Mr Chávez's latest phase of international activism has been accompanied by ever more strident anti-Americanism. Underpinning this is a Manichean view of the world. Listening to him, it seems that US "imperialism" is responsible for all the world's ills. Mr Chávez rarely misses an opportunity to bait the giant. This week, for example, he claimed that the US might have fabricated the September 11 2001 attacks on the twin towers in New York.

Anyone the American empire opposes is his friend, a stance that explains why he is such a fan of dictators such as Alexander Lukashenko of Belarus. Links with Iran and Syria have become more prominent. Indeed, along with Cuba and Syria, Venezuela is leading international support for Iran's nuclear energy ambitions.

Membership of the UN Security Council would offer Mr Chávez another platform. He would not enjoy a veto over the body's decisions. But his style could make the search for the diplomatic middle ground harder. While Europe, Asia and the US grope towards a more consensual, multilateral approach to the complex problems of the Middle East, Mr Chávez or his representatives are likely to grandstand and shoot from the hip, creating conflict and division.

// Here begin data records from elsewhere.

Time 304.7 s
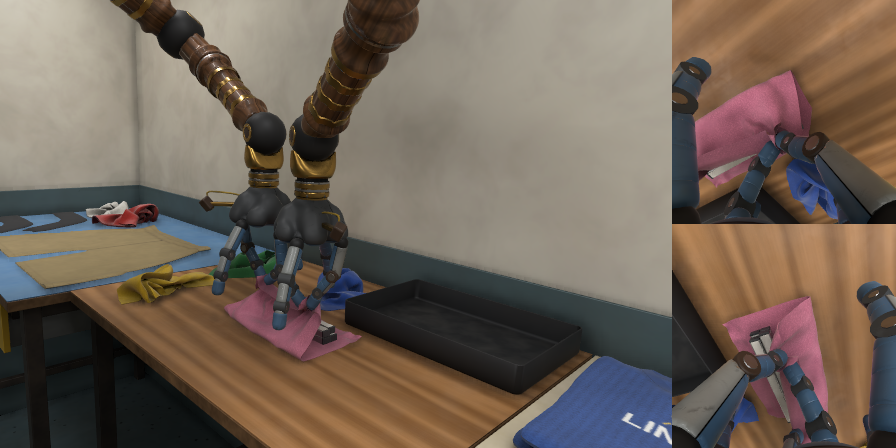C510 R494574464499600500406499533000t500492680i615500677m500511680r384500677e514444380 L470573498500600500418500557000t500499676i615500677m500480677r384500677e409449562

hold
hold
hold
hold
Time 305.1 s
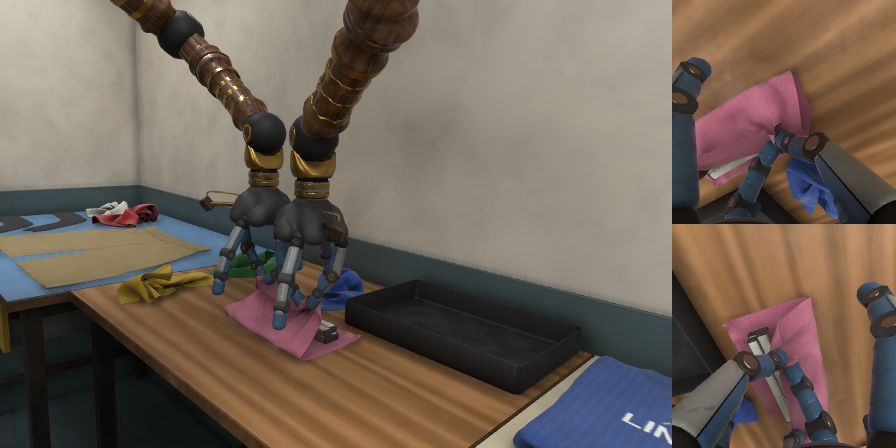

Mr Chávez is unlikely to win the regional consensus that would automatically entitle him to the seat but he could well win the two-thirds majority at next month's general assembly meeting. UN members should turn him down. Countries should not be blinded by their own difficulties with the US into offering support.

In Latin America, moderate leaders such as Mr Lula da Silva and Chile's Michelle Bachelet have a particular responsibility. Standing firm against Mr Chávez is not the same as accepting the dictates of the US administration. They may disagree strongly with the US administration's policy in the Middle East and elsewhere.

But they should not – in reaction to that – give encouragement to knee-jerk anti-Americanism.